# 2 data sets - Need to make the same size!

6 views (last 30 days)
Mate 2u on 22 Jun 2012
EDITED-HAD AN ERROR CHANGE THE ARRAY SIZE OF B NOW
Hi Everybody..
I have 2 big data sets.
Data set 1 is contained in two arrays, the components are A which is a cell array of size 65,000,000 x 1, and B which is a normal array of size 65,000,000 x 1.
Data set 2 is contained in two arrays also, the components are C which is a cell array of size 61,500,000 x 1, and B which is a normal array of size 61,500,000 x 1.
Formats
A and C:
A is the date and time stamp for the corresponding prices in B
C is the date and time stamp for the corresponding prices in D.
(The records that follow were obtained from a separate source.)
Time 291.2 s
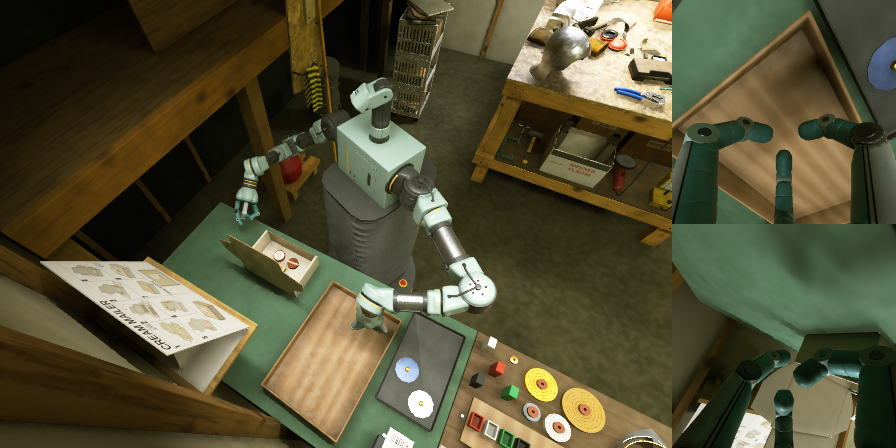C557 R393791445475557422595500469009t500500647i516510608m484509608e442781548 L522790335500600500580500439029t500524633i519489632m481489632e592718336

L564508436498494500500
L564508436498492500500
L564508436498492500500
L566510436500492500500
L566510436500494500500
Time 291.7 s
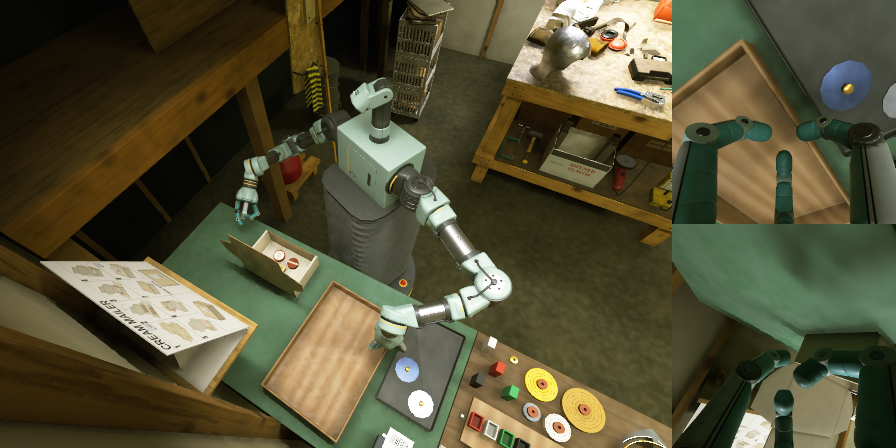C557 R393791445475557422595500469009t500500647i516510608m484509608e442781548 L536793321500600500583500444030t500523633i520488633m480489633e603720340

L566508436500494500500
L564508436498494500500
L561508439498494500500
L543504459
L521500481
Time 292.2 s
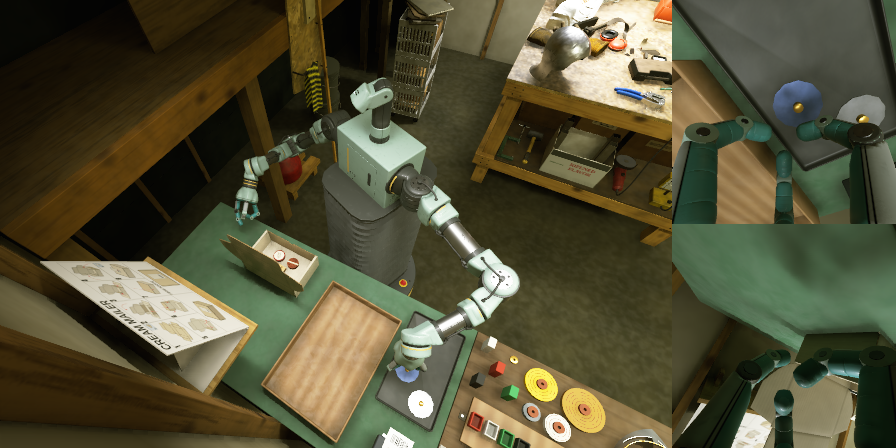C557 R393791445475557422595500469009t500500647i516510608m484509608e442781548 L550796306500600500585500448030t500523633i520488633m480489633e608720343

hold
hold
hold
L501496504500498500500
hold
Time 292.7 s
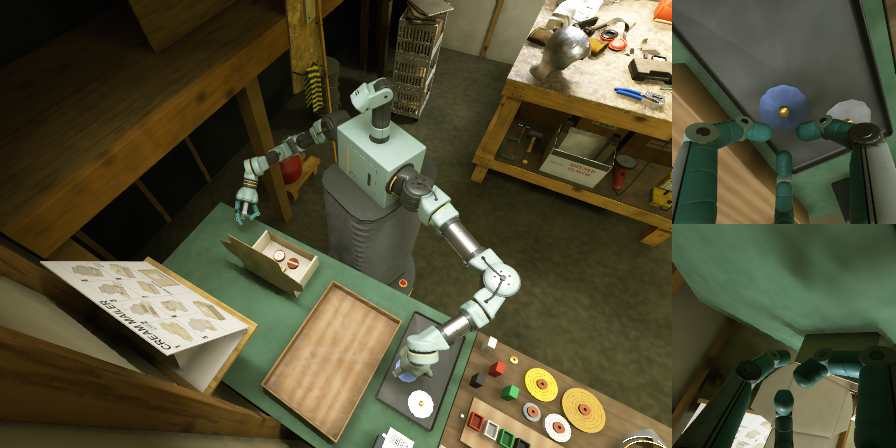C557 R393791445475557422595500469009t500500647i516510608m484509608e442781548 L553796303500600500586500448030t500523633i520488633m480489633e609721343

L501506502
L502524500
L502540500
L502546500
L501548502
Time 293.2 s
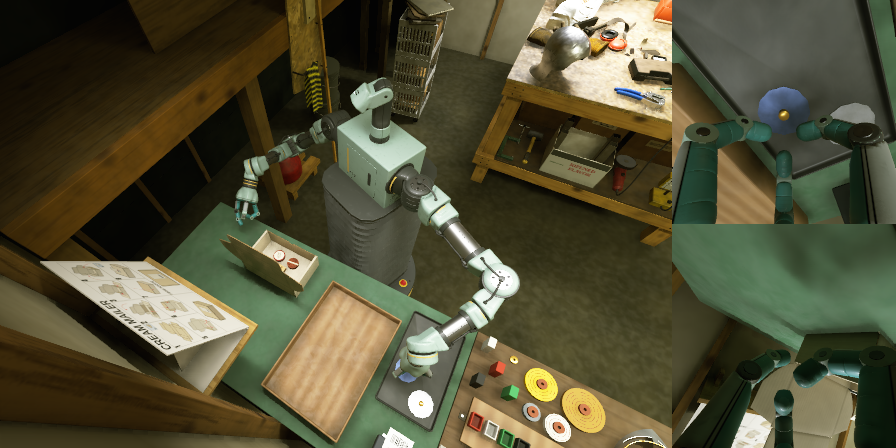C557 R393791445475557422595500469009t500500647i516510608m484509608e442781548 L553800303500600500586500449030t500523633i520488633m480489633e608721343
The date and time are incremental for both and are irregular (therefore price changes at different times for both). The format is as:
'20090501 00:00:00.365'
'20090501 00:00:00.371'
'20090501 00:00:00.605'
'20090501 00:00:00.863'
--------
B and D are the prices which correspond to the date and times of A and C respectively. The prices are in a format as:
98.9020000000000
98.8990000000000
98.8850000000000
98.8890000000000
What I want
I want to ammend this so that I can get A, B, C and D all the same size. I do not want to lose any information.
So lets look at our first dataset. We have A and B (time and price). We now look at C and we add into A all the entries of C which are not already in A. THEN....for these new date and times in A we need to add the corresponding price in B, which will just be the price of the nearest price above it.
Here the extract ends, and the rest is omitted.